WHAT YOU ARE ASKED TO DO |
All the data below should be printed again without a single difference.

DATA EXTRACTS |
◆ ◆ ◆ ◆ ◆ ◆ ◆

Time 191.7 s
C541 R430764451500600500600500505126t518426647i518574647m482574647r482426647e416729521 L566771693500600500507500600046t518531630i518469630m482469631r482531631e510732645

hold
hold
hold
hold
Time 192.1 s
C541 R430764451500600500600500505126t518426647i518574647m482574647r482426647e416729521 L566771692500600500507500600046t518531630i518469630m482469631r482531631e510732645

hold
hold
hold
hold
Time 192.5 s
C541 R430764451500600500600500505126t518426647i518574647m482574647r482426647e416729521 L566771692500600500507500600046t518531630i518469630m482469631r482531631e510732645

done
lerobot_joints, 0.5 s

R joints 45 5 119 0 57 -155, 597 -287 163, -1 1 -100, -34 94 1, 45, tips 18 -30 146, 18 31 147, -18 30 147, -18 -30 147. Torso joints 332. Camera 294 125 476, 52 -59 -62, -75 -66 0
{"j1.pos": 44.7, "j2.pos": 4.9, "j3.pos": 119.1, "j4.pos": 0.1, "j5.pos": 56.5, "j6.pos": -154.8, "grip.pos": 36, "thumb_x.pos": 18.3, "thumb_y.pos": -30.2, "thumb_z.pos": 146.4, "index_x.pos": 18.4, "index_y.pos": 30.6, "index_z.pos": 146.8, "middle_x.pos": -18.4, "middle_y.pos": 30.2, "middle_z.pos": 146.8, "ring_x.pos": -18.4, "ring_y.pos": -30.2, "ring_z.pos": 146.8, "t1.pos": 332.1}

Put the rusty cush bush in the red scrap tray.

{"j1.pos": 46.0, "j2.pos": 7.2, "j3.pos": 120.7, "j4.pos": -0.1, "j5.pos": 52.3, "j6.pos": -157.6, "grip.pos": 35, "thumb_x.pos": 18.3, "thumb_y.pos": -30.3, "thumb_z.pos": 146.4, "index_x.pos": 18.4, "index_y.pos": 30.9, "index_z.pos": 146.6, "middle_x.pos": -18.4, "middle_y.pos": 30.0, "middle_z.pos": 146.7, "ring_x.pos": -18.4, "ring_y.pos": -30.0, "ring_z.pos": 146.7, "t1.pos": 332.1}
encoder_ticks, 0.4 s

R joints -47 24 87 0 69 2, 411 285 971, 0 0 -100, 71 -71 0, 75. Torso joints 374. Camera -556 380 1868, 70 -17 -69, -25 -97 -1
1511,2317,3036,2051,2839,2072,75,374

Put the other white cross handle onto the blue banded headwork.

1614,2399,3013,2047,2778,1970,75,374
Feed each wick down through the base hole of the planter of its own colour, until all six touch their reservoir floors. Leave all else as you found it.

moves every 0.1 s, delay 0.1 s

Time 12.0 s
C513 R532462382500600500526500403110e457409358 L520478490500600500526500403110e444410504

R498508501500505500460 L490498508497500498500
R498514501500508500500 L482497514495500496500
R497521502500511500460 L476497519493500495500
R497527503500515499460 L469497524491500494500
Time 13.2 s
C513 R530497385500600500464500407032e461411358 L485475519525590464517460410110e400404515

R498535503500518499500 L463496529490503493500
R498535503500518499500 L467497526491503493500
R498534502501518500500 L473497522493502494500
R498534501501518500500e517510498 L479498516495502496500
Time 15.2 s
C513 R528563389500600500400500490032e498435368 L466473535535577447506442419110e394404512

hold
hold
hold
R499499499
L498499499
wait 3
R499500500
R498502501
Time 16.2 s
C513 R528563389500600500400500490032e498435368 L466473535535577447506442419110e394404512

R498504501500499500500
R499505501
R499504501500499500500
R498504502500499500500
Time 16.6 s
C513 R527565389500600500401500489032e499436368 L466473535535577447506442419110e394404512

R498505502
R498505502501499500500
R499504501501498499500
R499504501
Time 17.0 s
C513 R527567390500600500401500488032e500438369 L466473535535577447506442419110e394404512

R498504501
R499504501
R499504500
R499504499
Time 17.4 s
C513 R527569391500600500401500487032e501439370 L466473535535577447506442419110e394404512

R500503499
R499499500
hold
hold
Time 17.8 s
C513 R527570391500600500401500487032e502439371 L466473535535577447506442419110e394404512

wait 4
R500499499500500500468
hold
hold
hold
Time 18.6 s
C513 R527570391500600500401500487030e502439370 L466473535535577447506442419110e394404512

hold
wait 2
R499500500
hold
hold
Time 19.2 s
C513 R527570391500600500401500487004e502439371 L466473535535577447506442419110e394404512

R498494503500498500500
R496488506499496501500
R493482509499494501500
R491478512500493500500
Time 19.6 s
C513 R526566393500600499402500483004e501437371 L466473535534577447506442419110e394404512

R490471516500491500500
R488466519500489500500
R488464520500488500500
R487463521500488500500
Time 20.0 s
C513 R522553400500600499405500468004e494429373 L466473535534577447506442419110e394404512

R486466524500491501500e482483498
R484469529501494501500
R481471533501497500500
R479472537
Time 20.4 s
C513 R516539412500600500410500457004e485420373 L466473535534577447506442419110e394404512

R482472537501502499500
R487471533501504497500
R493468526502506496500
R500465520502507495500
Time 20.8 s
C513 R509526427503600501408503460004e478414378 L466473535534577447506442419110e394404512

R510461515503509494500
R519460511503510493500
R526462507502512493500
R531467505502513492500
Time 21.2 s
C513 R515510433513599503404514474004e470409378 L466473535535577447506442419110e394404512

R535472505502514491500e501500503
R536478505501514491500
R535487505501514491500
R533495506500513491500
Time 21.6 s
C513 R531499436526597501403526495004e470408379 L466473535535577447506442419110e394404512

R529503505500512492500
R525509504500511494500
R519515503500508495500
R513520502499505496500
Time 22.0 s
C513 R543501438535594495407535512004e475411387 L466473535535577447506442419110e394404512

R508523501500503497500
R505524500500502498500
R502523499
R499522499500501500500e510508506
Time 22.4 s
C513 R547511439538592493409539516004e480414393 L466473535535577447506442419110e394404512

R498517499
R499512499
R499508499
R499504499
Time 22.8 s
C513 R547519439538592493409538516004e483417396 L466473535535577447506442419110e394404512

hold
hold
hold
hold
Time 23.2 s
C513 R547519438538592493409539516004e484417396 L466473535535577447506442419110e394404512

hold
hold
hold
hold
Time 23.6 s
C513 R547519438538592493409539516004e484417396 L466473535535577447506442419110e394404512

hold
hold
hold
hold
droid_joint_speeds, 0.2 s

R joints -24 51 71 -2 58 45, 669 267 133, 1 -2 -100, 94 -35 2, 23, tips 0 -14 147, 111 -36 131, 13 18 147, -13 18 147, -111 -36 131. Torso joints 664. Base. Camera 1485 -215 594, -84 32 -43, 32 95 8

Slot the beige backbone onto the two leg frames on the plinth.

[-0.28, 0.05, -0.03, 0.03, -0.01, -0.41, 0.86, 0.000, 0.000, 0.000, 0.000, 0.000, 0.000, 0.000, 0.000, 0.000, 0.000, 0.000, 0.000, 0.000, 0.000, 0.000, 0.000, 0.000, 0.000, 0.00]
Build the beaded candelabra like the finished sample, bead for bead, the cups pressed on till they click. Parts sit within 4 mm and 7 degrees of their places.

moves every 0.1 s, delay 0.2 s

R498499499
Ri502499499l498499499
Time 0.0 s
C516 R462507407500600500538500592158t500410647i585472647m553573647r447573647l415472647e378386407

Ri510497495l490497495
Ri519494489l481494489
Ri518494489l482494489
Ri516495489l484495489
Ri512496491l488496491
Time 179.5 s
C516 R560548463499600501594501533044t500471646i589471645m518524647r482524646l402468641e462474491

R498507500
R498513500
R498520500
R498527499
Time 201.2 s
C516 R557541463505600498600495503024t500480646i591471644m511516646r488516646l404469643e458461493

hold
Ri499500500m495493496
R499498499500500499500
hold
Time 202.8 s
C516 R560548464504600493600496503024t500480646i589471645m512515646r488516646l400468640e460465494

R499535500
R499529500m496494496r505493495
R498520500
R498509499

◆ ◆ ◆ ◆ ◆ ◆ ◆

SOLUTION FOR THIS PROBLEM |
Time 191.7 s
C541 R430764451500600500600500505126t518426647i518574647m482574647r482426647e416729521 L566771693500600500507500600046t518531630i518469630m482469631r482531631e510732645

hold
hold
hold
hold
Time 192.1 s
C541 R430764451500600500600500505126t518426647i518574647m482574647r482426647e416729521 L566771692500600500507500600046t518531630i518469630m482469631r482531631e510732645

hold
hold
hold
hold
Time 192.5 s
C541 R430764451500600500600500505126t518426647i518574647m482574647r482426647e416729521 L566771692500600500507500600046t518531630i518469630m482469631r482531631e510732645

done
lerobot_joints, 0.5 s

R joints 45 5 119 0 57 -155, 597 -287 163, -1 1 -100, -34 94 1, 45, tips 18 -30 146, 18 31 147, -18 30 147, -18 -30 147. Torso joints 332. Camera 294 125 476, 52 -59 -62, -75 -66 0
{"j1.pos": 44.7, "j2.pos": 4.9, "j3.pos": 119.1, "j4.pos": 0.1, "j5.pos": 56.5, "j6.pos": -154.8, "grip.pos": 36, "thumb_x.pos": 18.3, "thumb_y.pos": -30.2, "thumb_z.pos": 146.4, "index_x.pos": 18.4, "index_y.pos": 30.6, "index_z.pos": 146.8, "middle_x.pos": -18.4, "middle_y.pos": 30.2, "middle_z.pos": 146.8, "ring_x.pos": -18.4, "ring_y.pos": -30.2, "ring_z.pos": 146.8, "t1.pos": 332.1}

Put the rusty cush bush in the red scrap tray.

{"j1.pos": 46.0, "j2.pos": 7.2, "j3.pos": 120.7, "j4.pos": -0.1, "j5.pos": 52.3, "j6.pos": -157.6, "grip.pos": 35, "thumb_x.pos": 18.3, "thumb_y.pos": -30.3, "thumb_z.pos": 146.4, "index_x.pos": 18.4, "index_y.pos": 30.9, "index_z.pos": 146.6, "middle_x.pos": -18.4, "middle_y.pos": 30.0, "middle_z.pos": 146.7, "ring_x.pos": -18.4, "ring_y.pos": -30.0, "ring_z.pos": 146.7, "t1.pos": 332.1}
encoder_ticks, 0.4 s

R joints -47 24 87 0 69 2, 411 285 971, 0 0 -100, 71 -71 0, 75. Torso joints 374. Camera -556 380 1868, 70 -17 -69, -25 -97 -1
1511,2317,3036,2051,2839,2072,75,374

Put the other white cross handle onto the blue banded headwork.

1614,2399,3013,2047,2778,1970,75,374
Feed each wick down through the base hole of the planter of its own colour, until all six touch their reservoir floors. Leave all else as you found it.

moves every 0.1 s, delay 0.1 s

Time 12.0 s
C513 R532462382500600500526500403110e457409358 L520478490500600500526500403110e444410504

R498508501500505500460 L490498508497500498500
R498514501500508500500 L482497514495500496500
R497521502500511500460 L476497519493500495500
R497527503500515499460 L469497524491500494500
Time 13.2 s
C513 R530497385500600500464500407032e461411358 L485475519525590464517460410110e400404515

R498535503500518499500 L463496529490503493500
R498535503500518499500 L467497526491503493500
R498534502501518500500 L473497522493502494500
R498534501501518500500e517510498 L479498516495502496500
Time 15.2 s
C513 R528563389500600500400500490032e498435368 L466473535535577447506442419110e394404512

hold
hold
hold
R499499499
L498499499
wait 3
R499500500
R498502501
Time 16.2 s
C513 R528563389500600500400500490032e498435368 L466473535535577447506442419110e394404512

R498504501500499500500
R499505501
R499504501500499500500
R498504502500499500500
Time 16.6 s
C513 R527565389500600500401500489032e499436368 L466473535535577447506442419110e394404512

R498505502
R498505502501499500500
R499504501501498499500
R499504501
Time 17.0 s
C513 R527567390500600500401500488032e500438369 L466473535535577447506442419110e394404512

R498504501
R499504501
R499504500
R499504499
Time 17.4 s
C513 R527569391500600500401500487032e501439370 L466473535535577447506442419110e394404512

R500503499
R499499500
hold
hold
Time 17.8 s
C513 R527570391500600500401500487032e502439371 L466473535535577447506442419110e394404512

wait 4
R500499499500500500468
hold
hold
hold
Time 18.6 s
C513 R527570391500600500401500487030e502439370 L466473535535577447506442419110e394404512

hold
wait 2
R499500500
hold
hold
Time 19.2 s
C513 R527570391500600500401500487004e502439371 L466473535535577447506442419110e394404512

R498494503500498500500
R496488506499496501500
R493482509499494501500
R491478512500493500500
Time 19.6 s
C513 R526566393500600499402500483004e501437371 L466473535534577447506442419110e394404512

R490471516500491500500
R488466519500489500500
R488464520500488500500
R487463521500488500500
Time 20.0 s
C513 R522553400500600499405500468004e494429373 L466473535534577447506442419110e394404512

R486466524500491501500e482483498
R484469529501494501500
R481471533501497500500
R479472537
Time 20.4 s
C513 R516539412500600500410500457004e485420373 L466473535534577447506442419110e394404512

R482472537501502499500
R487471533501504497500
R493468526502506496500
R500465520502507495500
Time 20.8 s
C513 R509526427503600501408503460004e478414378 L466473535534577447506442419110e394404512

R510461515503509494500
R519460511503510493500
R526462507502512493500
R531467505502513492500
Time 21.2 s
C513 R515510433513599503404514474004e470409378 L466473535535577447506442419110e394404512

R535472505502514491500e501500503
R536478505501514491500
R535487505501514491500
R533495506500513491500
Time 21.6 s
C513 R531499436526597501403526495004e470408379 L466473535535577447506442419110e394404512

R529503505500512492500
R525509504500511494500
R519515503500508495500
R513520502499505496500
Time 22.0 s
C513 R543501438535594495407535512004e475411387 L466473535535577447506442419110e394404512

R508523501500503497500
R505524500500502498500
R502523499
R499522499500501500500e510508506
Time 22.4 s
C513 R547511439538592493409539516004e480414393 L466473535535577447506442419110e394404512

R498517499
R499512499
R499508499
R499504499
Time 22.8 s
C513 R547519439538592493409538516004e483417396 L466473535535577447506442419110e394404512

hold
hold
hold
hold
Time 23.2 s
C513 R547519438538592493409539516004e484417396 L466473535535577447506442419110e394404512

hold
hold
hold
hold
Time 23.6 s
C513 R547519438538592493409539516004e484417396 L466473535535577447506442419110e394404512

hold
hold
hold
hold
droid_joint_speeds, 0.2 s

R joints -24 51 71 -2 58 45, 669 267 133, 1 -2 -100, 94 -35 2, 23, tips 0 -14 147, 111 -36 131, 13 18 147, -13 18 147, -111 -36 131. Torso joints 664. Base. Camera 1485 -215 594, -84 32 -43, 32 95 8

Slot the beige backbone onto the two leg frames on the plinth.

[-0.28, 0.05, -0.03, 0.03, -0.01, -0.41, 0.86, 0.000, 0.000, 0.000, 0.000, 0.000, 0.000, 0.000, 0.000, 0.000, 0.000, 0.000, 0.000, 0.000, 0.000, 0.000, 0.000, 0.000, 0.000, 0.00]
Build the beaded candelabra like the finished sample, bead for bead, the cups pressed on till they click. Parts sit within 4 mm and 7 degrees of their places.

moves every 0.1 s, delay 0.2 s

R498499499
Ri502499499l498499499
Time 0.0 s
C516 R462507407500600500538500592158t500410647i585472647m553573647r447573647l415472647e378386407

Ri510497495l490497495
Ri519494489l481494489
Ri518494489l482494489
Ri516495489l484495489
Ri512496491l488496491
Time 179.5 s
C516 R560548463499600501594501533044t500471646i589471645m518524647r482524646l402468641e462474491

R498507500
R498513500
R498520500
R498527499
Time 201.2 s
C516 R557541463505600498600495503024t500480646i591471644m511516646r488516646l404469643e458461493

hold
Ri499500500m495493496
R499498499500500499500
hold
Time 202.8 s
C516 R560548464504600493600496503024t500480646i589471645m512515646r488516646l400468640e460465494

R499535500
R499529500m496494496r505493495
R498520500
R498509499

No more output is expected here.